Russia calls EU asset freeze a threat to Ukraine peace, vows retaliation
Ukrainian drones kill two in Russia, plunge millions in Ukraine into blackout

Tensions between Moscow and Brussels escalated sharply over the weekend, as Russia decried the European Union’s decision to indefinitely freeze Russian sovereign assets as a deliberate strike against peace efforts in Ukraine. Moscow promised swift retaliatory measures, warning that the EU’s move risks not only the financial stability of its own citizens but also its standing on the global stage.

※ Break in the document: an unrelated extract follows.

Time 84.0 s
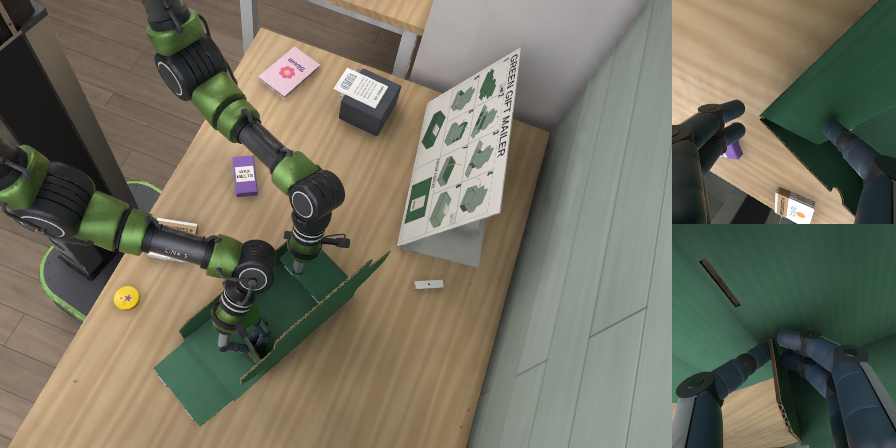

On Friday, the European Union Council announced a temporary prohibition on transfers of Central Bank of Russia assets immobilized in the EU back to Russia, citing urgent measures to shield the Union’s economy. But Russian Foreign Ministry spokeswoman Maria Zakharova dismissed the decision as a political gambit aimed at undermining peace initiatives, including those championed by former US President Donald Trump. “The timing is no accident,” she said, emphasizing that the burden of Brussels’ ambitions will ultimately fall on ordinary EU citizens.
Zakharova detailed Moscow’s immediate responses, noting that the Bank of Russia has filed a lawsuit against Euroclear in the Moscow Arbitration Court to recover losses, while cautioning that any attempt to dispose of Russian sovereign assets without consent — whether freezing, seizing, or rebranding them as reparations — violates international law. She criticized the EU’s approach as “stripped of rational logic” and likened it to a “theatre of the absurd,” warning that such policies have already strained the European economy.
The backdrop to this diplomatic storm was further darkened by escalating hostilities on the ground. Ukrainian forces launched a drone attack inside Russian territory, killing two people, while leaving millions across Ukraine without power. The strikes underscored the fragility of any ceasefire and the growing toll of the conflict, which has entangled civilians, militaries, and international diplomacy in a web of escalating reprisals.
With Euroclear reportedly holding around €200 billion in Russian assets, and total Russian holdings abroad estimated at $500–800 billion, Moscow’s officials, including Foreign Minister Sergei Lavrov, have promised a tough response that could include the confiscation of Western government and private assets. “Such misdemeanours in international relations do not go without consequences,” Zakharova warned, as the specter of further tit-for-tat measures looms over Europe and beyond.
The twin crises — financial and military — paint a stark picture of a conflict that has long since spilled beyond Ukrainian borders, drawing the global community into a tense dance of sanctions, lawsuits, and deadly attacks.